It’s a brilliant collaboration and performance, even if you don’t normally listen to electronic music, or organs.
The story of how the collaboration came about is just as great: “I often do middle-of-the-night practice sessions at the Royal Albert Hall , and have grown rather fond of hall staff calling up to the organ with requests. At 1am on Friday 20th, someone called up asking me to play Bach's Toccata in D minor. It turned out it was Bonobo's band. 12 hours later they had written me an organ part, and 18 hours later I was helping them close their show to an audience of 5000. This was, undoubtedly, the best moment of my life so far...!”
This article is a really interesting exploration of how the way we receive information affects how we think about it.
“If the way a person thinks about incoming information is based only on the content itself, then it should not matter whether they hear or read it.
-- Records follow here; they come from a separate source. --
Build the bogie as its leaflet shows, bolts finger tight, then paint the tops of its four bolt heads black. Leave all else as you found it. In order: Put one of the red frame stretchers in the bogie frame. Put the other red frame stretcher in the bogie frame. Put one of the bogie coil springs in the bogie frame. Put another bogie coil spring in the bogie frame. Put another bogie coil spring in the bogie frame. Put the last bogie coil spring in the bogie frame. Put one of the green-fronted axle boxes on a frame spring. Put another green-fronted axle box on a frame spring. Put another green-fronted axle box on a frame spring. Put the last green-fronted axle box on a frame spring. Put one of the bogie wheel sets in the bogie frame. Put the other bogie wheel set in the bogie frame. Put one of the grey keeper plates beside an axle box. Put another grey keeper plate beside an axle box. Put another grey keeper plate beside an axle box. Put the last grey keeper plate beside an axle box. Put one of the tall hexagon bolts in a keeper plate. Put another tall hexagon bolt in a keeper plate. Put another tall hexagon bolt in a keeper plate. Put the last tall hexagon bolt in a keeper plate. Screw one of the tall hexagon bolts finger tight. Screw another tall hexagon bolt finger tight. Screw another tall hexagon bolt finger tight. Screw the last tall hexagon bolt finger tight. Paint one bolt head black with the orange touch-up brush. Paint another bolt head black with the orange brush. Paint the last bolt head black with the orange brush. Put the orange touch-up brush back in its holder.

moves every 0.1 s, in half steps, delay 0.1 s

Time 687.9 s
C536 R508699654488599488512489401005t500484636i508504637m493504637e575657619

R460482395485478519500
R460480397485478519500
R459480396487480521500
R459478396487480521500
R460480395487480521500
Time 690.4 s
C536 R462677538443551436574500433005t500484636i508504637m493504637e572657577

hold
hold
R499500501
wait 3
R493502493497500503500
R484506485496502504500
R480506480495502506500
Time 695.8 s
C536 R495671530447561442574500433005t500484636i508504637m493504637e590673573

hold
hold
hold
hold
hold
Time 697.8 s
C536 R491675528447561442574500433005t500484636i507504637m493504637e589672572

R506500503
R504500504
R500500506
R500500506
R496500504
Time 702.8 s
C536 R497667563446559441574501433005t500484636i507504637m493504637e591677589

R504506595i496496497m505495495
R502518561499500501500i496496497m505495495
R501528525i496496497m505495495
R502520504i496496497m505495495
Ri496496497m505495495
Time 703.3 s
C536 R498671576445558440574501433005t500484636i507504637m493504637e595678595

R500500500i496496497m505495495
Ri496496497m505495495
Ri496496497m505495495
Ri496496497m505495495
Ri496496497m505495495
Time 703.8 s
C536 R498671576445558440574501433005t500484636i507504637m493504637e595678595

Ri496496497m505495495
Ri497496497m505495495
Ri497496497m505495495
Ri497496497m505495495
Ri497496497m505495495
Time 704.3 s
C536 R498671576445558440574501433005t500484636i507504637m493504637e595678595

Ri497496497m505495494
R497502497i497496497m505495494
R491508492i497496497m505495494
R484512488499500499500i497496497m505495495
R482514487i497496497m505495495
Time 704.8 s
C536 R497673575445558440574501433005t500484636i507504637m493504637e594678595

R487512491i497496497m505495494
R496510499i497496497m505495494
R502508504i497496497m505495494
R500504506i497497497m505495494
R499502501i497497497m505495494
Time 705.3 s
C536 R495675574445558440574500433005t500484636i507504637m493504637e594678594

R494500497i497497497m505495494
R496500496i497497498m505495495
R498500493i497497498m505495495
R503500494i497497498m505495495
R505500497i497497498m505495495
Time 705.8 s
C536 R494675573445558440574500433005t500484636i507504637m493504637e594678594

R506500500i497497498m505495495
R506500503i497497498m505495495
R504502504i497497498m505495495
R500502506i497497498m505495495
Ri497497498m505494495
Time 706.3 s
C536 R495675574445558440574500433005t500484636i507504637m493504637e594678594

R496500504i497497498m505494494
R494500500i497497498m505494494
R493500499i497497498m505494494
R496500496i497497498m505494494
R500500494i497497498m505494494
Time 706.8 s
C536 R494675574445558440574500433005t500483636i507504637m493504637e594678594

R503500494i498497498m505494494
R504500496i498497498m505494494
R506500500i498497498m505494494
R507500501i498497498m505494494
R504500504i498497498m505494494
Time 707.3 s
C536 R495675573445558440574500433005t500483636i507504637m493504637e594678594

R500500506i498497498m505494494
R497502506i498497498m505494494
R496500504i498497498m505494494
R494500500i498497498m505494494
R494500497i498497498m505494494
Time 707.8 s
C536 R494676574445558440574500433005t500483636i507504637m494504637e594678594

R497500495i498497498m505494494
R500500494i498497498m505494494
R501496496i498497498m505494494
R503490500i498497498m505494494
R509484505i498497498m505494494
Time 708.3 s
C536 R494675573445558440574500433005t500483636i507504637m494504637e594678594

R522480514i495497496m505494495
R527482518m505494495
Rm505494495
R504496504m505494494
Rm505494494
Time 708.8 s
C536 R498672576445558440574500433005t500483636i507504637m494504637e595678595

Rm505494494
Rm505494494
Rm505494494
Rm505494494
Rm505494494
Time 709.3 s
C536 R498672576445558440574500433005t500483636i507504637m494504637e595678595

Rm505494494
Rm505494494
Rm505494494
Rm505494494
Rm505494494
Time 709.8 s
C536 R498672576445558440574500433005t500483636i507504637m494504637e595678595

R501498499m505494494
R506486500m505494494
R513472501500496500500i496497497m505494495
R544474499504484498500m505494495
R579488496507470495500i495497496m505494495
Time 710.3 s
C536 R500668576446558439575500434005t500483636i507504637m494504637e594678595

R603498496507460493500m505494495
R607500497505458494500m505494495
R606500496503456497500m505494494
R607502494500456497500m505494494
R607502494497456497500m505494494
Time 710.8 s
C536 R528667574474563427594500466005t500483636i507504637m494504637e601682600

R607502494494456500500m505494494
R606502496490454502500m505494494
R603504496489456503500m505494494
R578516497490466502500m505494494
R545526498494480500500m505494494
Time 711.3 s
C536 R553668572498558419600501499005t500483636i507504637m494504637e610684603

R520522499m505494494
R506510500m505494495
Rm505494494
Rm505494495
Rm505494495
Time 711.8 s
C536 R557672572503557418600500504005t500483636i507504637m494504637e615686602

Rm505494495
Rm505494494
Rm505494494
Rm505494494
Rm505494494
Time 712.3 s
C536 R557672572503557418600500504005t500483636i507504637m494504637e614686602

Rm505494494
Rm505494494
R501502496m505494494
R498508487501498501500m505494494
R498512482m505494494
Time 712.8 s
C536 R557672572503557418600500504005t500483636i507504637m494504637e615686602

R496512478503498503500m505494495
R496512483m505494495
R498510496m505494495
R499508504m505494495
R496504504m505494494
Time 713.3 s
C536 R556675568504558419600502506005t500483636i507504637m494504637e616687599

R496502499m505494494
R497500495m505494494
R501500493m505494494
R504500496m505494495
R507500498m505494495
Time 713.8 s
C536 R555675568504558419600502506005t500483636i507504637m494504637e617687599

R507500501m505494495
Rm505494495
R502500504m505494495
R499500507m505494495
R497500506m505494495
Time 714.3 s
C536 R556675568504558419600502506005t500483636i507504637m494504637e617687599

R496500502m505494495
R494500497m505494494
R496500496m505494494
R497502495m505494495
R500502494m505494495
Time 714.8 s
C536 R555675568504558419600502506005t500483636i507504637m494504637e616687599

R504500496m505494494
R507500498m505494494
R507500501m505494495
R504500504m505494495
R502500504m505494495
But in recent experiments, we have found evidence that this seemingly inconsequential choice of modality does have an impact on how people reason.”
Owais Lightwala and Sarah Garton Stanley are writing a series of essays and provocations.
Sarah’s most recent essay is a provocative, thoughtful, insightful read. She writes directly and clearly about the cultural sector’s relationship with money - specifically funding, and how she thinks this should shift.
Sarah clearly believes passionately in the power and importance of art and culture, but she also has a pragmatic and thoughtful understanding of the role of money in western society.
She asks important and interesting questions about the purpose and value of culture, and how good we are as a sector about understanding and communicating that in a way that makes sense.
If the walls could talk here’s likely what they’ve heard: “We need more support from the funders. Funders don’t get what we are trying to do. We are necessary. Everybody knows this. We are trying to change the world and they just don’t get that.”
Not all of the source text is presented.